The Constitution is the fundamental law of the land. It is the basis on which the different institutions of the Republic are legitimized, it defines the relations of these institutions with one another, it defines the rights and duties of the citizens, and it defines where sovereignty lies, amongst other things. All of us have read the Preamble to the Constitution that declares “we the people give to ourselves this Constitution”. The School clarified that exactly the opposite had happened – it was drafted by a Constituent Assembly whose members were not elected by the Indian people but were selected from amongst the members of the Provincial Assemblies under the colonial state. These members were themselves elected on the basis of extremely limited franchise, with the right to vote extremely restricted on the basis of educational and property qualifications. The Indian bourgeoisie, the class which had collaborated with the British, and who was handed over the reins of power of a partitioned India by the colonialists, drafted a Constitution that would legitimise its rule. It is the rule of a powerful minority over the majority of workers and peasants. Neither did the workers and peasants of India draft this Constitution, nor is there any mechanism in this Constitution, to enable the workers and peasants to give to themselves a Constitution that will defend their rights by ensuring their rule in place of the rule of the bourgeoisie.

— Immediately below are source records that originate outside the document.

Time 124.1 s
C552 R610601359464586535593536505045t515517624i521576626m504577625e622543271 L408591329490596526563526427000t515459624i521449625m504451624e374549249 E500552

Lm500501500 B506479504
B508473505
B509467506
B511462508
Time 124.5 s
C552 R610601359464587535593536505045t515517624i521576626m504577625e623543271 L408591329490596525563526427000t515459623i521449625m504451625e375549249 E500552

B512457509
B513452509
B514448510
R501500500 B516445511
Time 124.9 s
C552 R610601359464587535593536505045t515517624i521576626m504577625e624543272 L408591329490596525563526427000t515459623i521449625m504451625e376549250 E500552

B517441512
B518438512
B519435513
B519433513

The Indian Constitution did not make a break with colonial rule. On the contrary, every vestige of the colonial legacy has been maintained in the Republic and its institutions because it was eminently suited for the bourgeoisie to preserve its rule, in place of the colonial rule. The presentation at the Schools informed comrades of the debates in the Constituent Assembly to understand the perspective with which the various provisions were formulated and how subsequent amendments were made to make it more effective in preserving and strengthening the institutions of bourgeois rule.
The bourgeoisie claims that the Constitution is a very sacred document that has to be taken as gospel truth and that it cannot be challenged. The working class on the other hand has to understand the fact that this Constitution cannot defend its rights and interests, or the rights and interests of the peasantry and other exploited and oppressed sections of our people. The Constitution does not even acknowledge the existence of nations and nationalities not to speak of their collective rights. The toilers and tillers of this land can see from their own experience that their rights and freedoms are severely curtailed and negated by this Constitution and the system that it upholds. The Terrorist and Disruptive Activities Act (TADA), preventive detention and several black laws have been legitmised by introducing exceptions to the provisions in the Constitution dealing with civil and political rights. The Constitution even allows the government at the centre to ride roughshod over resolutions of the state assemblies to withdraw such black laws.

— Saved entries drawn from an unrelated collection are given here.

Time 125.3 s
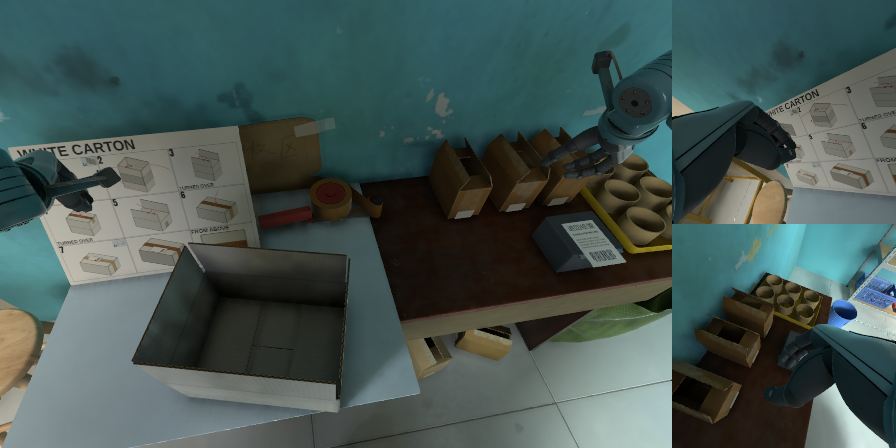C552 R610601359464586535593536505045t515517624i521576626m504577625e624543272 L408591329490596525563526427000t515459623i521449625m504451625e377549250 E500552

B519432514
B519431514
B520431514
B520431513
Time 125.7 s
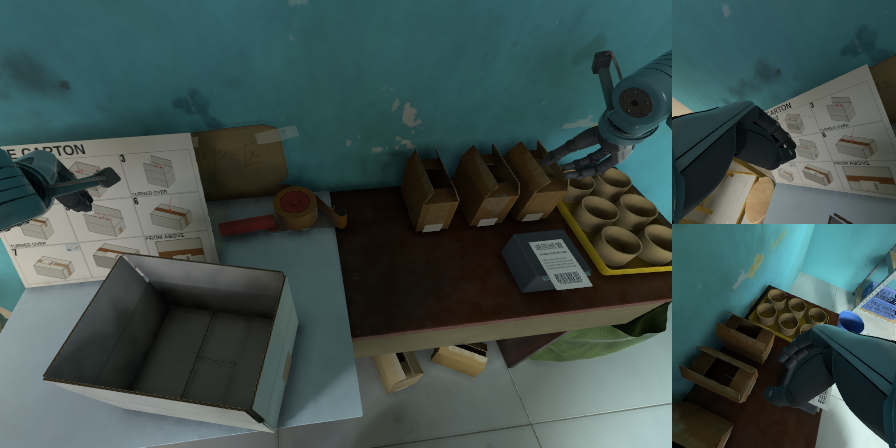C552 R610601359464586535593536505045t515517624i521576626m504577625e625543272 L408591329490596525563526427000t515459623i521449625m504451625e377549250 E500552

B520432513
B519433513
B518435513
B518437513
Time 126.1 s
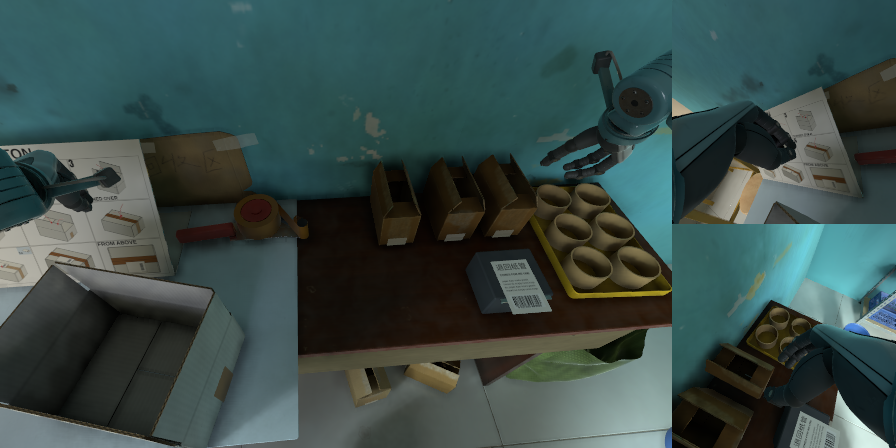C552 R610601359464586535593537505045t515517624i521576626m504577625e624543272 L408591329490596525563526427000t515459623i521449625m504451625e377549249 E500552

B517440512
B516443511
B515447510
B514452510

The eager participants of the Schools, who were carefully listening to and making notes during the presentations, raised many questions and sought clarifications. Their enthusiasm was unwavering right through the two days of each School. In conclusion, all the comrades acknowledged that what they had learnt from the School was in stark contrast with what they had been taught through school and college in political science and civics. There was a demand from all the comrades that we need more such schools and more discussions on the Constitution and subjects which will educate us so we can learn from our history to better understand the present and chart our course for the future.